APPRAISER: So, John, you've been looking at this painting for a long time, you said.
GUEST: All my life, yes, sir.
APPRAISER: Yeah, uh, where was it hanging?
GUEST: It was hanging in my mom's living room. She got it from her aunt, and it was given to her aunt from Robert Wood-- he was one of her tenants. The story I understand is that he couldn't make rent, and so he offered a painting as payment for that. And then from there, my aunt offered it to my mom cause no one else in her family really liked it, and my mom loved it.
APPRAISER: Okay, and so the painting, as you mentioned, is, Robert Wood was the artist, right?
GUEST: Yes, sir.
APPRAISER: Did, did your mom tell you any, anything about him at all?
GUEST: All she said is that he lived with my aunt for a brief period of time in the early 1900s. It was probably '20s or '30s, if I'm not mistaken.
APPRAISER: Yeah. That seems to fit, timewise. Robert Wood is an interesting artist. A long-lived artist, he lived... Born in 1889, lived to 1979, about 90 years, and lived just about everywhere.
GUEST: (laughs)
APPRAISER: He lived in Texas, he lived in California, he lived in Colorado, he lived in Woodstock, New York. But he was in San Antonio from 1923 to about 1941. He was divorced in '25 and might have been the time that he was living at your aunt's.
GUEST: Sure.
APPRAISER: And, and it's very f, common that a lot of artists pay in kind with, with paintings. Wood painted a lot of different scenes. He painted California, he painted the, the Tetons, he painted the, the Colorado Rockies, but he also painted Texas. It wouldn't be a complete ROADSHOW from, from Texas without a bluebonnet painting.
GUEST: Sure. Well, the state flower.
APPRAISER: The state flower. The Texans love their bluebonnets.
GUEST: Yes, sir. Um... Definitely.
APPRAISER: Now, did you have this painting reframed at all?
GUEST: My mom did in the '70s.
APPRAISER: She did, yeah. It has a very '70s look to it.
GUEST: Right.
APPRAISER: Probably might want to think about putting a different frame on it sometime. Maybe more of a 1920s frame or '30s frame.
GUEST: Okay.
APPRAISER: Now, one of the things about Wood is, he's so prolific, that really has depressed his market. He's, did far too many paintings. They aren't rare enough. And the other thing about him, he was so deft at doing, he was very quick.
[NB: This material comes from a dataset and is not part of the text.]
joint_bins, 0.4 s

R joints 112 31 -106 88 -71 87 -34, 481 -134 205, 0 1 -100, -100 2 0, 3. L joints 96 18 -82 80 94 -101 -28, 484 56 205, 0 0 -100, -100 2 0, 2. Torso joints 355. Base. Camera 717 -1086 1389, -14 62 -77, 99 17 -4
In my business, we say he's a little slick.
GUEST: Right.
APPRAISER: I mean, he's almost like a commercial artist. So, his prices have never really gone up as much as you might hope for his works. And generally, for most average Woods, you're looking at $3,000 to $5,000 at an auction estimate. But when you get the bluebonnets, it's a different story entirely. It's only of interest here in Texas, but they go crazy for these paintings. If this were to, to come up, I would have to put an auction estimate on this of $15,000 to $25,000, and probably expect to get more than that at auction.
GUEST: Oh, wow.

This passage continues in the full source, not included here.